To hide the body, use None.
To show the deformed body by using an approximate representation that consists of several rigid pieces, use Partitioned Geometry. In the visualization, the block divides the body into several pieces according to the interface frames and rigidly attaches each piece to its corresponding interface frame.
To show the reconstructed deformed shape of the body, use Deformed Geometry. The block uses the provided triangulation of the body and the recovery data to reconstruct the elastic deformations of the vertices on the triangulation.

File Name — Path of CAD geometry file
custom character vector

Path of the CAD file that defines the undeformed solid geometry, specified as a custom character vector. The file location can be specified as an absolute path starting from the root directory of the file system or a relative path starting from a folder on the MATLAB^® path.

The CAD file must define the geometry of the flexible body by using the same reference frame as the reduced-order model. See Supported Software and File Formats for details of supported file formats.

Example: 'C:/Users/JDoe/Documents/myShape.STEP' or 'Documents/myShape.STEP'

Dependencies

To enable this parameter, set Type to Partitioned Geometry.

Unit Type — Source of length unit for geometry
`From File` (default) | `From Unit System`

Source of the solid geometry unit, specified as From File or From Unit System. Select From File to use the units specified in the imported file. Select From Unit System to use the units specified by the Unit System parameter.

Dependencies

To enable this parameter, set Type to Partitioned Geometry.

Vertex Coordinates — Coordinates of vertices on triangulation representation
`[]` (default) | n_v-by-3 matrix

Coordinates of the vertices on the triangulation representation for the solid, specified as a n_v-by-3 matrix. n_v is the number of vertices, and each row of the matrix contains the x, y, and z coordinates for a vertex. The coordinates refer to the common reference frame.

Dependencies

To enable this parameter, set Type to Deformed Geometry.

Facet Vertex Indices — Indices of vertices that define facets of triangulation representation
`[]` (default) | n_f-by-3 matrix

Indices of vertices that define the facets of the triangulation representation for the solid, specified as a n_f-by-3 matrix. n_f is the number of facets, and each row of the matrix contains the indices of three vertices that define their corresponding facet. The index of a vertex is the row number of the vertex in the matrix for the Vertex Coordinates parameter.

Dependencies

To enable this parameter, set Type to Deformed Geometry.

Reconstruction Matrix — Recovery data to visualize deformed body
`[]` (default) | 3n_v-by-r matrix

Recovery data to visualize the deformed body, specified as a 3n_v-by-r matrix. n_v is the number of vertices and r is the number of columns of the mass or stiffness matrix in the ROM data.

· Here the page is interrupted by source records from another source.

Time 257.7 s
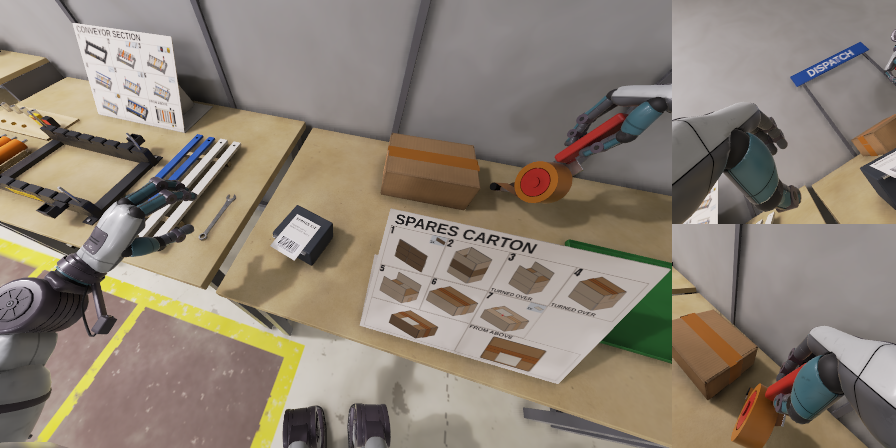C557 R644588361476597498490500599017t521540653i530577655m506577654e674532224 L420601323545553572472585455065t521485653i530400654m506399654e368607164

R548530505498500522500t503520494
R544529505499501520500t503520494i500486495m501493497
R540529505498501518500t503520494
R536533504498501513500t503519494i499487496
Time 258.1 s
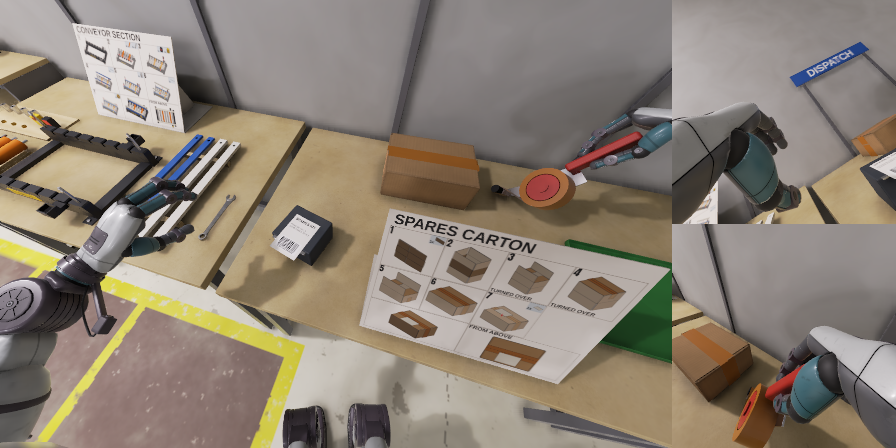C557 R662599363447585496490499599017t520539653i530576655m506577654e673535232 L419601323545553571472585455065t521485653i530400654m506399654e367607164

The Reduced Order Flexible Solid block uses the reconstruction matrix to calculate the displacements of the vertices on the triangulation representation to display the deformed shape of the body. Each set of three rows of the matrix corresponds to the x, y, and z displacements of a vertex.

Dependencies

To enable this parameter, set Type to Deformed Geometry.

Visual Properties — Parameterizations for color and opacity
`From File` (default) | `Advanced` | `Simple`

Parameterization for specifying visual properties.

Select From File to use color data from the imported CAD geometry file. Note that not all file formats allow color data. In formats that allow color data, that data is often optional. If your file does not specify color, the solid is rendered in gray.
Select Simple to specify Color and Opacity.
Select Advanced to specify more visual properties, such as Diffuse Color, Specular Color, Ambient Color, Emissive Color, and Shininess.

Dependencies

To enable this parameter, set Type to Partitioned Geometry.

Color — Color of light due to diffuse reflection
[0.5 0.5 0.5] (default) | 3-by-1 or 1-by-3 vector with values in the range of 0 to 1 | 4-by-1 or 1-by-4 vector with values in the range of 0 to 1

Color of the graphic under direct white light, specified as an [R G B] or [R G B A] vector on a 0–1 scale. An optional fourth element (A) specifies the color opacity on a scale of 0–1. Omitting the opacity element is equivalent to specifying a value of 1.